ECEESPE2025 ePoster Presentations Diabetes and Insulin (245 abstracts)

Dysglycemias in HNF1-b-associated disease: phenotype-genotype correlations

Mariana Gomes Porras ^1,2 , Luis Salamanca Fresno ³ , Isabel González Casado ³ & Ángel Campos Barros ⁴

Author affiliations

¹Regional University Hospital of Malaga, Endocrinology and Nutrition, Málaga, Spain; ²PhD student at the University of Malaga., Málaga, Spain; ³La Paz University Hospital, Pediatric Endocrinology, Madrid, Spain; ⁴Institute of Medical and Molecular Genetics (INGEMM), IdiPAZ, La Paz University Hospital and CIBERER on Rare Diseases (CIBERER U753), ISCIII., Madrid, Spain

JOINT684

Introduction: Hepatocyte nuclear factor 1-b (HNF1-β)-associated disease is a multisystem entity.

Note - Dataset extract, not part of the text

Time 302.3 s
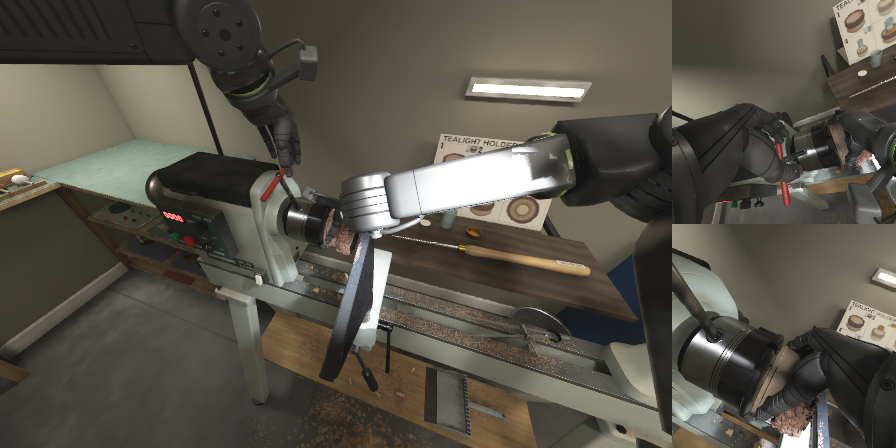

Objective: To describe the degree of dysglycemia in patients with HNF1-β variants diagnosed at INGEMM between 2009 and 2024.

Methods: Multicenter retrospective observational study including 67 patients (33 pediatric and 34 adult, 29 cases were family cases) with HNF1-β variants identified by MLPA and a custom NGS panel (including 473 genes associated with dysglycemia). Variant filtering, classification and prioritization was performed with VarSeqV2.6.2 and Alamut Visual Plus V1.12, using confidence and quality criteria, (depth >100x; % bp 20x >95%) allele frequency <1% (gnomAD V2.1.1 controls) and in silico prediction of pathogenicity (CADD V1.6 score >20).

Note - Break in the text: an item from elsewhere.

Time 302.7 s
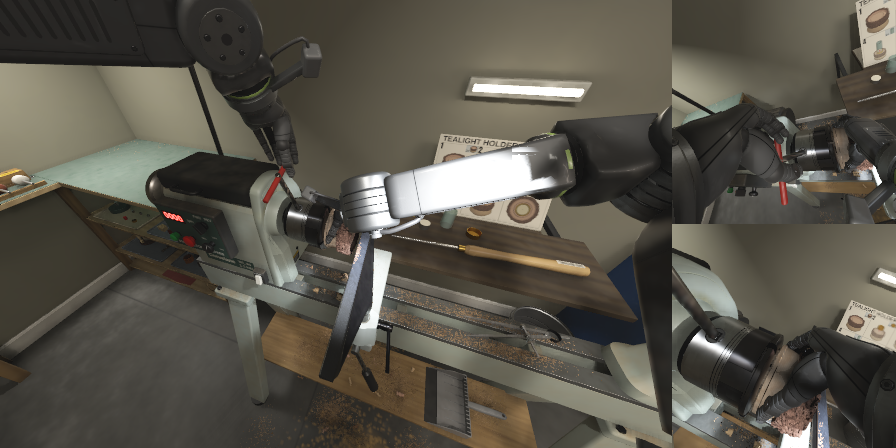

Results: 45/67 patients (67.2%) presented heterozygous SNV in HNF1-β (88.9% missense, 6.7% frameshift, 4.4% nonsense), 46.6% classified as VUS and 26.7% as probably pathogenic or pathogenic. 22/67 patients (32.8%) presented a heterozygous deletion in 17q12 including all HNF1-β exons. 13 variants were de novo, of which, 69.2% were 17q12 deletions. In the group with HNF1-β SNVs, diabetes mellitus (DM) was predominant (62.2%, 28/45 patients), with mean diabetic debut at 32.8 years (11-59 yrs), mean current HbA1c 7.2±0.9%; 20/28 (74%) had microvascular (17/20 nephropathy, 5/20 retinopathy, 3/20 neuropathy), and 4/28 (14.8%) macrovascular (3/4 ischemic heart disease, 1/4 peripheral arterial disease) complications. 18/28 (66.6%) are on insulin therapy (50% in combination with other hypoglycemic agents- OHAs). Normoglycemia and prediabetes were present in 22.2% and 15.6%, respectively. In 17q12 recurrent deletion syndrome (17q12RDS) cases, normoglycemia predominated (45.4%, 10/22), followed by prediabetes (36.4%, 8/22) and DM (18.2%, 4/22), with mean diabetic debut at 32.9 years (12-33 yrs), mean current HbA1c 6.9±0.7%, 1 patient presented microvascular complications (retinopathy and nephropathy), everyone under insulin therapy (75% in combination with OHAs). Among the prediabetes cases, there was 1 case with transient neonatal DM. In both groups, the most frequent comorbidities were urinary abnormalities (73.2% vs 100% mostly with neonatal diagnosis) and liver disease (56.1% vs. 59.1%). In the group with SNV, hyperuricemia/gout (32.5%), hypomagnesemia (30.8%) and pancreatic atrophy/agenesis (29.3%) stood out. In the group with 17q12RDS, hypomagnesemia (70%), neuropsychiatric disorders (36.4%), and genital abnormalities (22.7%) were the most frequent findings.

Conclusions: The clinical expression of HNF1-β-associated disease is highly variable, even within families, requiring a specialized multidisciplinary approach. Sporadic cases are frequent, especially in 17q12RDS, in which neonatally diagnosed genitourinary abnormalities, hepatopathy, hypomagnesemia and neuropsychiatric alterations predominate. Most cases with SNVs develop mainly insulin-dependent DM due to advanced nephropathy and pancreatic dysgenesis.